New research in suicide prevention (2024)

Home Monitor on Psychology 2021 September

News Feature

With suicide rates stubbornly high, researchers are digging into the details of who is most at risk—and when

By Stephanie Pappas Date created: August 25, 2021 11 min read

Vol. 52 No. 6

  • Suicide

Cite This Article

Pappas, S. (2021, August 25). New research in suicide prevention. Monitor on Psychology, 52(6). https://www.apa.org/monitor/2021/09/news-suicide-prevention


New research in suicide prevention (1)

The suicide rate in America remains stubbornly high. Approximately 44,800 Americans died by suicide in 2020, and if previous research holds true, most of them never saw a mental health professional leading up to their deaths.

To turn the tide, researchers are increasingly looking for more nuanced ways to understand suicide. Emerging research drills into the details around who is at risk, the different pathways suicidal ideation can take, and the common features of treatments that seem to work. Recognizing that suicidal behavior ebbs and flows, this approach aims to meet people at the period of highest risk.

“We’ve systematically been manipulating and tweaking the interventions to try to hone those really important crucial elements,” said Craig Bryan, PsyD, ABPP, a clinical psychologist at The Ohio State University Wexner Medical Center who studies suicide, “and I think we’re actually getting there.”

A key challenge will be making sure people who face barriers to accessing health care because of systemic racism or poverty benefit from these innovations.
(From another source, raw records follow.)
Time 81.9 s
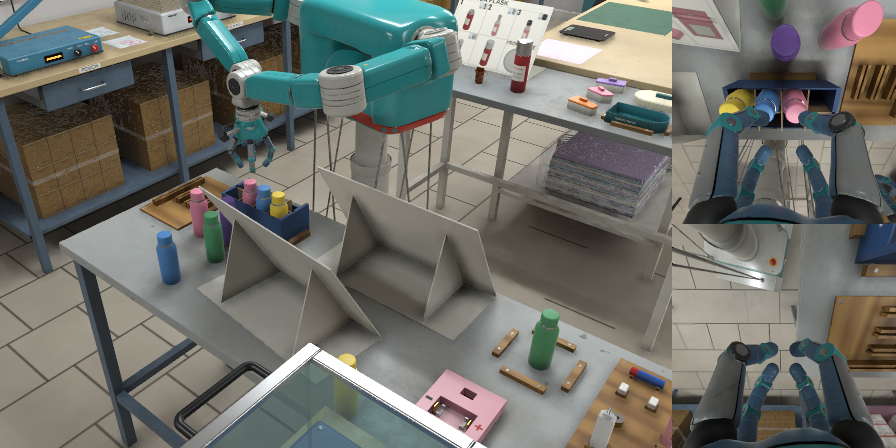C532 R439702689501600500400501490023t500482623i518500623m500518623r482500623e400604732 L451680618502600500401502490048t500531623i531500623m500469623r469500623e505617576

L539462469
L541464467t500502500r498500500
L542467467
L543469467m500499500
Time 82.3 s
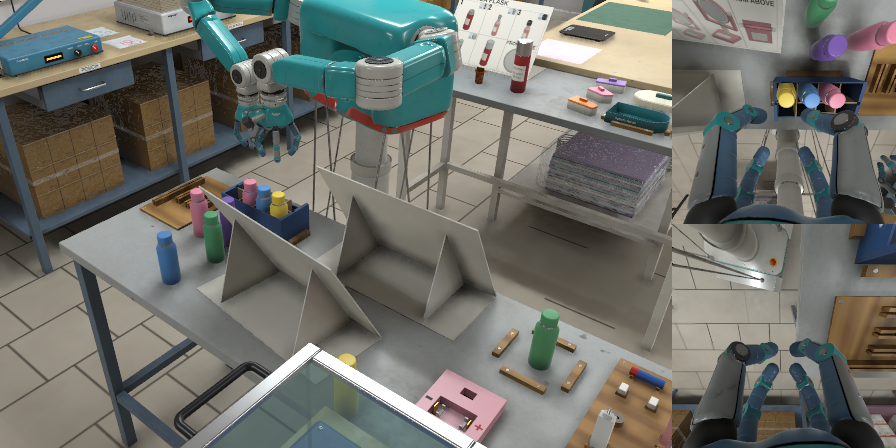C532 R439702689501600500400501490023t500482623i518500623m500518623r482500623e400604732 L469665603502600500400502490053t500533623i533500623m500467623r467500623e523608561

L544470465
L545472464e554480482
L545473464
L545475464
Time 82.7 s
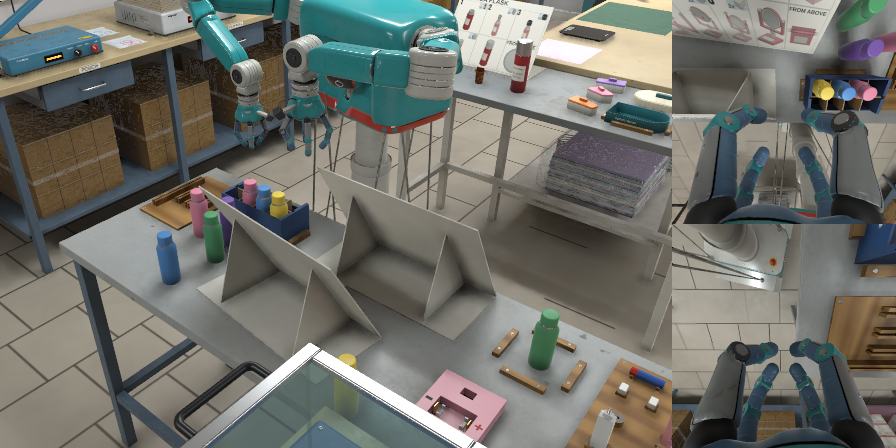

With increasing attention on digital interventions and artificially intelligent algorithms to predict risk, mental health professionals will need to work hard to ensure new treatments don’t widen health disparities (see Preventing bias algorithms and equity).

Assessing risk

One of the most persistent problems in suicide prevention is assessing who will make an attempt. Research led by Gregory Simon, MD, MPH, of the Group Health Research Institute in Seattle, found that of patients who endorsed suicidal ideation on the Patient Health Questionnaire Depression Scale, a commonly used outpatient measure, fewer than 10% engaged in suicidal behavior in the next year (Psychiatric Services, Vol. 64, No. 12, 2013). Meanwhile, around half of people who attempt or die by suicide deny suicidal ideation beforehand (McHugh, C. M., et al., BJPsych Open, Vol. 5, No. 2, 2019).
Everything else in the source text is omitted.